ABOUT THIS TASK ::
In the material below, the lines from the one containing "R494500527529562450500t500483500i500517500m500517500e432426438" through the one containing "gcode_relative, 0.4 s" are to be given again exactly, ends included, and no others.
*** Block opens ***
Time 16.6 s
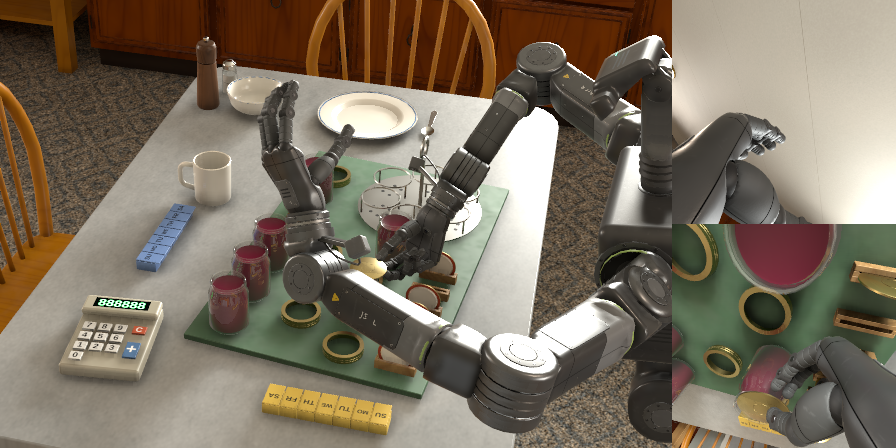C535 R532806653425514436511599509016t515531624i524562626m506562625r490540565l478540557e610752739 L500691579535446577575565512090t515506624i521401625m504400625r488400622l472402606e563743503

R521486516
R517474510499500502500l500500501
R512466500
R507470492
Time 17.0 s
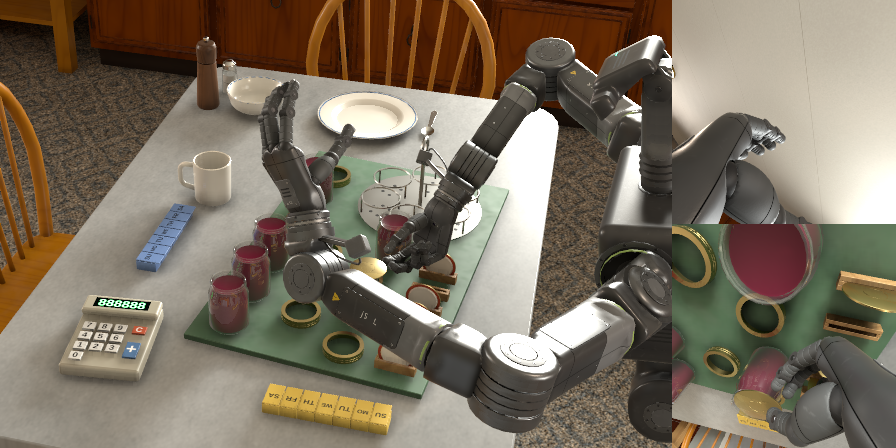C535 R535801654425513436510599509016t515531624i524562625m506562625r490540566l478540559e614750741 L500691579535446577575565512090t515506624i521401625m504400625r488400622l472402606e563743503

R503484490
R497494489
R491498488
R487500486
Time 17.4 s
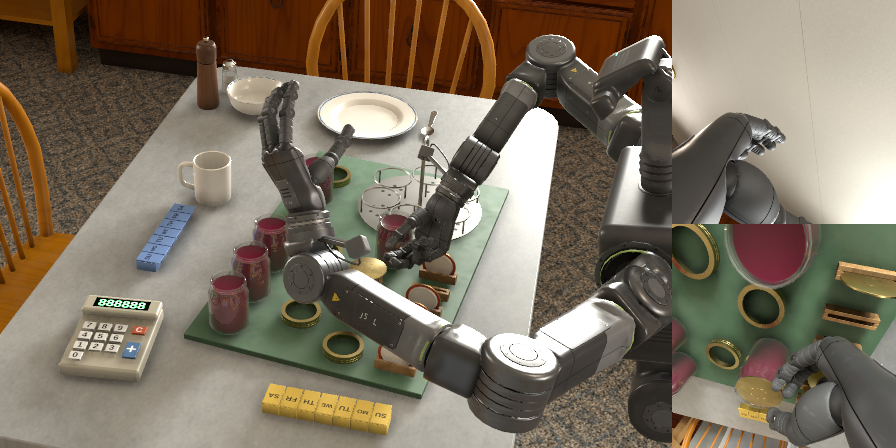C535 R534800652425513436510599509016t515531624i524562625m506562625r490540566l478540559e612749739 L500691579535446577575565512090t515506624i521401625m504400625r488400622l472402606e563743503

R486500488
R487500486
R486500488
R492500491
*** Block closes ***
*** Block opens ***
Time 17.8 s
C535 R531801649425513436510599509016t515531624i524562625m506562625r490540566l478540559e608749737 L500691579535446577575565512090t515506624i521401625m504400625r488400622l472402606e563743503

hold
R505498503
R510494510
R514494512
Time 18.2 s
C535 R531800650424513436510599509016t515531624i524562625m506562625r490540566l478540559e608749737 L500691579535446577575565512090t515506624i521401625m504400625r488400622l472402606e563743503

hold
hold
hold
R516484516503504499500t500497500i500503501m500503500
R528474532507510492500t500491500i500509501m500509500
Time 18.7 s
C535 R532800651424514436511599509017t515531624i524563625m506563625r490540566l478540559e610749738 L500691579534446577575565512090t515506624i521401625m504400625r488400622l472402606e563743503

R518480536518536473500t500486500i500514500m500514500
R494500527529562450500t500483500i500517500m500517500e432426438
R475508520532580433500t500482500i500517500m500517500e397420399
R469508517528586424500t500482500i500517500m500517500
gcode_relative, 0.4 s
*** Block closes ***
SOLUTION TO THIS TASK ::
R494500527529562450500t500483500i500517500m500517500e432426438
R475508520532580433500t500482500i500517500m500517500e397420399
R469508517528586424500t500482500i500517500m500517500
gcode_relative, 0.4 s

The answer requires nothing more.